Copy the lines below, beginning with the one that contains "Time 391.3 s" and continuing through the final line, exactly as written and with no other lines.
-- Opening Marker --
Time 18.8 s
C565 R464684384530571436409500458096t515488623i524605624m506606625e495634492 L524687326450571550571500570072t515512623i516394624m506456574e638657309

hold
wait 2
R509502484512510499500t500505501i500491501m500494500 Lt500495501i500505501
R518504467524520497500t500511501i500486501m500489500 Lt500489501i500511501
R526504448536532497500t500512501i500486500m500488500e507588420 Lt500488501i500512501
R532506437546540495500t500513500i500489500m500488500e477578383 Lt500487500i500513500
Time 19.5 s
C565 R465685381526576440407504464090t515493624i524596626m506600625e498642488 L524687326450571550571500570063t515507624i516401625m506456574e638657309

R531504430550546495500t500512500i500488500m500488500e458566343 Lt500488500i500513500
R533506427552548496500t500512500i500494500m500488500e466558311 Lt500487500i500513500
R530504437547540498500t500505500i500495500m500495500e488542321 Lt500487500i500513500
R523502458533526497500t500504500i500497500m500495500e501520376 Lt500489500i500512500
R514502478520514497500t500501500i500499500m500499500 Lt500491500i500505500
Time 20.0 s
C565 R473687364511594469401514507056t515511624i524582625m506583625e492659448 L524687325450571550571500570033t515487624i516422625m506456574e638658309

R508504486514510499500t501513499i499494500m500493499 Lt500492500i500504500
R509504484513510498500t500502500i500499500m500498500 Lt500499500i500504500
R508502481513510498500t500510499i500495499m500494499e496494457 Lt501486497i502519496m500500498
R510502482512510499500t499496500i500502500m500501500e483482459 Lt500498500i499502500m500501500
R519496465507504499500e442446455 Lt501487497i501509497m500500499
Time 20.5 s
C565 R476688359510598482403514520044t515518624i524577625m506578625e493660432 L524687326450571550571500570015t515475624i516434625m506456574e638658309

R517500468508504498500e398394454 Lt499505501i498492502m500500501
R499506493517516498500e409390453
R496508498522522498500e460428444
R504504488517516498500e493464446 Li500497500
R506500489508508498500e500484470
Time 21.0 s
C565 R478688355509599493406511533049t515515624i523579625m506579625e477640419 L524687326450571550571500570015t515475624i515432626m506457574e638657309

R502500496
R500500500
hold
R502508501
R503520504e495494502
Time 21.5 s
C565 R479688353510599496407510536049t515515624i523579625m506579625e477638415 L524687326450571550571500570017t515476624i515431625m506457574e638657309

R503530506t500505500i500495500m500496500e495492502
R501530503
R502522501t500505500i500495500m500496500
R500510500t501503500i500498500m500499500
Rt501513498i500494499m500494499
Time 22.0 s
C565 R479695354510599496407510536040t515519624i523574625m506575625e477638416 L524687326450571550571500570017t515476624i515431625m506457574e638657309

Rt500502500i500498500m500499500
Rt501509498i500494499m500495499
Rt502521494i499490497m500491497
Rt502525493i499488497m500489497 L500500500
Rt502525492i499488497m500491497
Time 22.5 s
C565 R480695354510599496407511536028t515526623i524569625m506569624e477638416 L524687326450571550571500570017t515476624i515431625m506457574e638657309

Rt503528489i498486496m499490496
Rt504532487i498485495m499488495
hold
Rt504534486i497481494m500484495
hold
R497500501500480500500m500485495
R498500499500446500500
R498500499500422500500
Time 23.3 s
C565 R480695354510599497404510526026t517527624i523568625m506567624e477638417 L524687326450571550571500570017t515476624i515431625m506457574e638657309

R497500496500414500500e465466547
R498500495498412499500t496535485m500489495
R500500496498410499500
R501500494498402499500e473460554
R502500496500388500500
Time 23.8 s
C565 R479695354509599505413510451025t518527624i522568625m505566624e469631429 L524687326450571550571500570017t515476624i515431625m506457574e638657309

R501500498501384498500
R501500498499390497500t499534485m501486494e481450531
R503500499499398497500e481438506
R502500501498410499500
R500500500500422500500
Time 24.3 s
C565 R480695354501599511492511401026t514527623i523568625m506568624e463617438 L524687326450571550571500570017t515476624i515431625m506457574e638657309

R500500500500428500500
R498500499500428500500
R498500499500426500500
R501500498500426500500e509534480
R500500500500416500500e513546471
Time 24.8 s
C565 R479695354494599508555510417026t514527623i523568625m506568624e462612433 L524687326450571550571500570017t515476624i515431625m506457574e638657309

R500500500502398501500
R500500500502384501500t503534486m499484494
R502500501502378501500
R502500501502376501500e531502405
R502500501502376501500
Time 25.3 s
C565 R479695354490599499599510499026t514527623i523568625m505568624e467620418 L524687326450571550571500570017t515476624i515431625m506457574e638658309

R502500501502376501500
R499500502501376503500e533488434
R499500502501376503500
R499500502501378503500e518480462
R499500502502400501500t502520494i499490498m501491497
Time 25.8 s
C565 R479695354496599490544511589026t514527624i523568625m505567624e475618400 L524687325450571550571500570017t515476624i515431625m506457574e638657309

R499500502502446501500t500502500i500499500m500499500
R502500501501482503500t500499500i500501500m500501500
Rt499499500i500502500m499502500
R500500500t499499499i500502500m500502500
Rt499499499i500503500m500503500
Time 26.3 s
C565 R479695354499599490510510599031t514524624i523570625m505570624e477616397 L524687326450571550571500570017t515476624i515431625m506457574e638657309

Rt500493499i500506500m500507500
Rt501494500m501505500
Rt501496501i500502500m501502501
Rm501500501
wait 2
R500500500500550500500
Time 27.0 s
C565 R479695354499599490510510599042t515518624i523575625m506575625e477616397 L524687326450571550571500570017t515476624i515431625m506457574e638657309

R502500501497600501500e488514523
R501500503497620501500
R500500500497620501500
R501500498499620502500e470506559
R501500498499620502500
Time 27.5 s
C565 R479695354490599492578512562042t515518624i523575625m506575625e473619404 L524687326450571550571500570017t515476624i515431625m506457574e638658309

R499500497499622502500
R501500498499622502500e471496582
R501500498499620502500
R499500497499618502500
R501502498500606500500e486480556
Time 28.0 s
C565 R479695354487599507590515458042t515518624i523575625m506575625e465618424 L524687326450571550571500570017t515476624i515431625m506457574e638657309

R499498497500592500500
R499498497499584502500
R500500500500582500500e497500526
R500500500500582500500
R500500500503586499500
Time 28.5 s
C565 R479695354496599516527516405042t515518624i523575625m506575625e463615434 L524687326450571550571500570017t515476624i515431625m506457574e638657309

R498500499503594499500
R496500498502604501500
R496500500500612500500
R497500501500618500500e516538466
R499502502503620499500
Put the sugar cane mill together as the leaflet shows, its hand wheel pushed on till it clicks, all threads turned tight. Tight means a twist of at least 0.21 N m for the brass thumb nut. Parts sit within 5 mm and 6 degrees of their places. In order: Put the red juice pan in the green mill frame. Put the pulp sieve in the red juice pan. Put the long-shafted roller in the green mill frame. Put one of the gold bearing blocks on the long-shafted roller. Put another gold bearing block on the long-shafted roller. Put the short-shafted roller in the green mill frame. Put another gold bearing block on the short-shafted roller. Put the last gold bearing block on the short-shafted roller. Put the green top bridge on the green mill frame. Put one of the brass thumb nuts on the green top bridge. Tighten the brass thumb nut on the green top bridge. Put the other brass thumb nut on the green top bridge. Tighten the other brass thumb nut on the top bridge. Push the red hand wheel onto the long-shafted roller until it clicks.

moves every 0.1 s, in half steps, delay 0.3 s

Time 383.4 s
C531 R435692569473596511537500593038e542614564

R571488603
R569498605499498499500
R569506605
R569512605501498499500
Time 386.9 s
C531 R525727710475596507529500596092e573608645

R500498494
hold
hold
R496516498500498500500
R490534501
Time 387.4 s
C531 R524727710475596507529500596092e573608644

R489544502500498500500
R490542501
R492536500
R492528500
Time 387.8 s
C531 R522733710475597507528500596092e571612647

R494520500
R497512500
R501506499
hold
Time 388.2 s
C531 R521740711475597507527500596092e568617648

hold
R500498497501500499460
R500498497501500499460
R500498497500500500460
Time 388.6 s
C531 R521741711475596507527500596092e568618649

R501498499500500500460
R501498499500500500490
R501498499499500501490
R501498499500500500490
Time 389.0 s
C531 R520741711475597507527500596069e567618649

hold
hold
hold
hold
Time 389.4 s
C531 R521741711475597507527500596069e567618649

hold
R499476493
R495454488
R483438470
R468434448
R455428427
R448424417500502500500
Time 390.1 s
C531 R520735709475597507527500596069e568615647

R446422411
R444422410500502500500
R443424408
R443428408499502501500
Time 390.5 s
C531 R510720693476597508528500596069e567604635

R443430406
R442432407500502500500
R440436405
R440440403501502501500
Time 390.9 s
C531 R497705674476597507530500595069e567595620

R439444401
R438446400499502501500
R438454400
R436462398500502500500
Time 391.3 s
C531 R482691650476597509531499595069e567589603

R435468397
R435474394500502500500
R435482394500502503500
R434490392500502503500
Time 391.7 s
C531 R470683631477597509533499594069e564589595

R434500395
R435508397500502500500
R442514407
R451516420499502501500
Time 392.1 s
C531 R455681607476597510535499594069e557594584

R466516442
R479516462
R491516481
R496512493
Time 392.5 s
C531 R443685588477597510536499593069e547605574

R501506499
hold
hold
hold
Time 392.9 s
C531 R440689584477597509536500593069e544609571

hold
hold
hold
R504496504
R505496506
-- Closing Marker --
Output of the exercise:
Time 391.3 s
C531 R482691650476597509531499595069e567589603

R435468397
R435474394500502500500
R435482394500502503500
R434490392500502503500
Time 391.7 s
C531 R470683631477597509533499594069e564589595

R434500395
R435508397500502500500
R442514407
R451516420499502501500
Time 392.1 s
C531 R455681607476597510535499594069e557594584

R466516442
R479516462
R491516481
R496512493
Time 392.5 s
C531 R443685588477597510536499593069e547605574

R501506499
hold
hold
hold
Time 392.9 s
C531 R440689584477597509536500593069e544609571

hold
hold
hold
R504496504
R505496506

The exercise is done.